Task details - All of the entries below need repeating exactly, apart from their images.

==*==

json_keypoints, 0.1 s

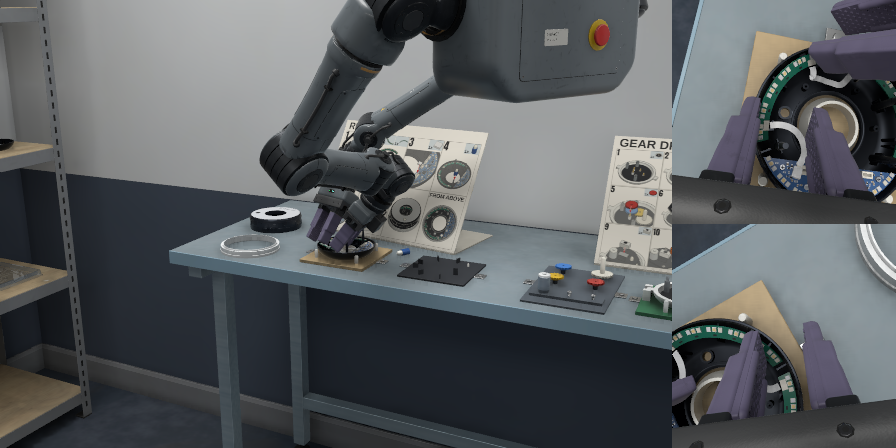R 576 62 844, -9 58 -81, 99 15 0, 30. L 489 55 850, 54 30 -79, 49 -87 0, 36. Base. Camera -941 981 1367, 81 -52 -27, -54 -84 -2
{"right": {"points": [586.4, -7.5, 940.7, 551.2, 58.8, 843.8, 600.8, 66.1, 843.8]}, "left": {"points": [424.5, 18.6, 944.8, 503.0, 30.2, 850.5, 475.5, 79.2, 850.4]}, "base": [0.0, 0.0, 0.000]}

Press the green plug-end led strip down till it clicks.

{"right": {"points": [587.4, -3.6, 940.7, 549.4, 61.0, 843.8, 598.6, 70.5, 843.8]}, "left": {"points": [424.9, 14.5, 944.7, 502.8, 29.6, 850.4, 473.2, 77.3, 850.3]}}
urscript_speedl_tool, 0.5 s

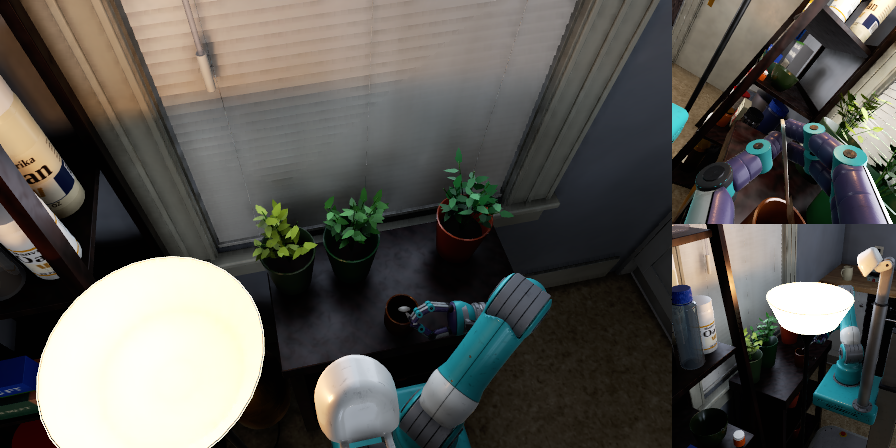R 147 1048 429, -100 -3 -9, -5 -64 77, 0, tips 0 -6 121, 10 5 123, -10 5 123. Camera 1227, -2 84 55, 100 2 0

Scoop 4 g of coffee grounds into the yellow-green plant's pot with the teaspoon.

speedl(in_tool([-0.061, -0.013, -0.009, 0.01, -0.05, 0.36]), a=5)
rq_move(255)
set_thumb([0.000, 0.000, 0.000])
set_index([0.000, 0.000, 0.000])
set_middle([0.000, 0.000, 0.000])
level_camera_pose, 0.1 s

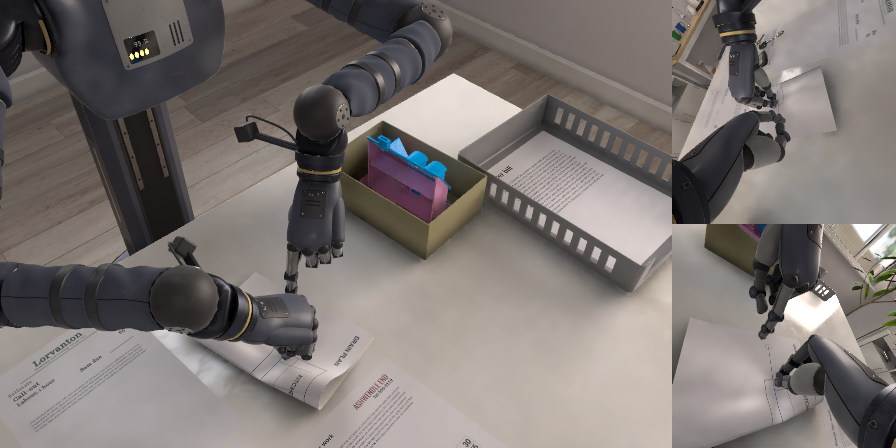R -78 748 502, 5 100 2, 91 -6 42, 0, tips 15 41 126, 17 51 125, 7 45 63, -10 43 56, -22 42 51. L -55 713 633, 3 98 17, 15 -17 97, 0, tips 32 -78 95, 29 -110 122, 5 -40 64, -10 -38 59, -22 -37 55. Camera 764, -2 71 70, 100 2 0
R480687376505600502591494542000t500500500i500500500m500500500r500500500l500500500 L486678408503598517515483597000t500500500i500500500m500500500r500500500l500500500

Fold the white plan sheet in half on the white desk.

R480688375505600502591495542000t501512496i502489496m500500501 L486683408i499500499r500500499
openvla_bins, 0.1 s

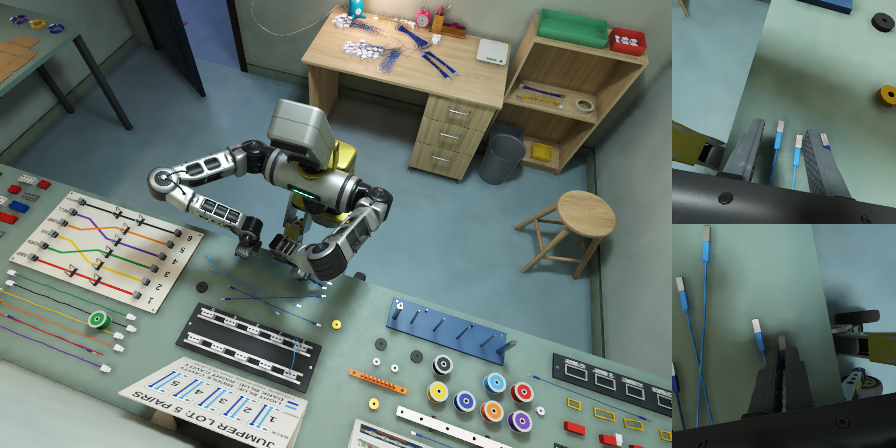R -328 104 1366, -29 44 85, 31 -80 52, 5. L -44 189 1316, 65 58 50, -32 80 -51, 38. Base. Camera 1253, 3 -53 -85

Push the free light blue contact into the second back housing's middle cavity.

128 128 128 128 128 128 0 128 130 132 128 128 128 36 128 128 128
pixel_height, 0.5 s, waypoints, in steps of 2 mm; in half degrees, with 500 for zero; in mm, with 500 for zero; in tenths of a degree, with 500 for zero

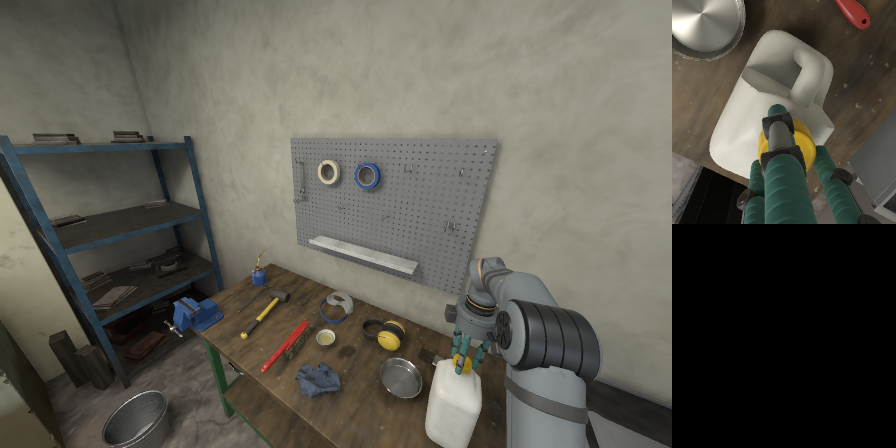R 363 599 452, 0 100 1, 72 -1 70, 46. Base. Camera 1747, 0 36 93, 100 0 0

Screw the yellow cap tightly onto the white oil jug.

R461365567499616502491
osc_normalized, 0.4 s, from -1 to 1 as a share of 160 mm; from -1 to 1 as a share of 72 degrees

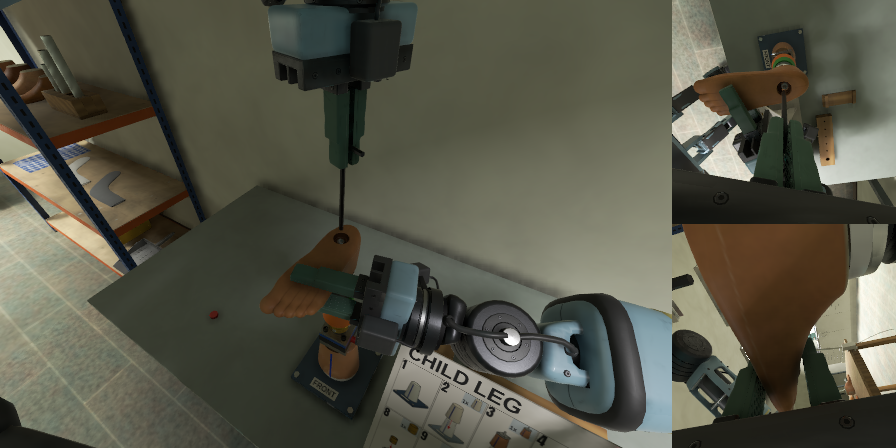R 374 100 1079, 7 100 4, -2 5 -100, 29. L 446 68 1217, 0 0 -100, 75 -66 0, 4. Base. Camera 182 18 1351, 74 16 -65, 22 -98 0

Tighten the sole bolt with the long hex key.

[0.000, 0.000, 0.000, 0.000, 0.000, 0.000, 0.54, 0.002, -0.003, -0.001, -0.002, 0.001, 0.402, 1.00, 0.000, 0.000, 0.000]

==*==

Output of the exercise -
json_keypoints, 0.1 s

R 576 62 844, -9 58 -81, 99 15 0, 30. L 489 55 850, 54 30 -79, 49 -87 0, 36. Base. Camera -941 981 1367, 81 -52 -27, -54 -84 -2
{"right": {"points": [586.4, -7.5, 940.7, 551.2, 58.8, 843.8, 600.8, 66.1, 843.8]}, "left": {"points": [424.5, 18.6, 944.8, 503.0, 30.2, 850.5, 475.5, 79.2, 850.4]}, "base": [0.0, 0.0, 0.000]}

Press the green plug-end led strip down till it clicks.

{"right": {"points": [587.4, -3.6, 940.7, 549.4, 61.0, 843.8, 598.6, 70.5, 843.8]}, "left": {"points": [424.9, 14.5, 944.7, 502.8, 29.6, 850.4, 473.2, 77.3, 850.3]}}
urscript_speedl_tool, 0.5 s

R 147 1048 429, -100 -3 -9, -5 -64 77, 0, tips 0 -6 121, 10 5 123, -10 5 123. Camera 1227, -2 84 55, 100 2 0

Scoop 4 g of coffee grounds into the yellow-green plant's pot with the teaspoon.

speedl(in_tool([-0.061, -0.013, -0.009, 0.01, -0.05, 0.36]), a=5)
rq_move(255)
set_thumb([0.000, 0.000, 0.000])
set_index([0.000, 0.000, 0.000])
set_middle([0.000, 0.000, 0.000])
level_camera_pose, 0.1 s

R -78 748 502, 5 100 2, 91 -6 42, 0, tips 15 41 126, 17 51 125, 7 45 63, -10 43 56, -22 42 51. L -55 713 633, 3 98 17, 15 -17 97, 0, tips 32 -78 95, 29 -110 122, 5 -40 64, -10 -38 59, -22 -37 55. Camera 764, -2 71 70, 100 2 0
R480687376505600502591494542000t500500500i500500500m500500500r500500500l500500500 L486678408503598517515483597000t500500500i500500500m500500500r500500500l500500500

Fold the white plan sheet in half on the white desk.

R480688375505600502591495542000t501512496i502489496m500500501 L486683408i499500499r500500499
openvla_bins, 0.1 s

R -328 104 1366, -29 44 85, 31 -80 52, 5. L -44 189 1316, 65 58 50, -32 80 -51, 38. Base. Camera 1253, 3 -53 -85

Push the free light blue contact into the second back housing's middle cavity.

128 128 128 128 128 128 0 128 130 132 128 128 128 36 128 128 128
pixel_height, 0.5 s, waypoints, in steps of 2 mm; in half degrees, with 500 for zero; in mm, with 500 for zero; in tenths of a degree, with 500 for zero

R 363 599 452, 0 100 1, 72 -1 70, 46. Base. Camera 1747, 0 36 93, 100 0 0

Screw the yellow cap tightly onto the white oil jug.

R461365567499616502491
osc_normalized, 0.4 s, from -1 to 1 as a share of 160 mm; from -1 to 1 as a share of 72 degrees

R 374 100 1079, 7 100 4, -2 5 -100, 29. L 446 68 1217, 0 0 -100, 75 -66 0, 4. Base. Camera 182 18 1351, 74 16 -65, 22 -98 0

Tighten the sole bolt with the long hex key.

[0.000, 0.000, 0.000, 0.000, 0.000, 0.000, 0.54, 0.002, -0.003, -0.001, -0.002, 0.001, 0.402, 1.00, 0.000, 0.000, 0.000]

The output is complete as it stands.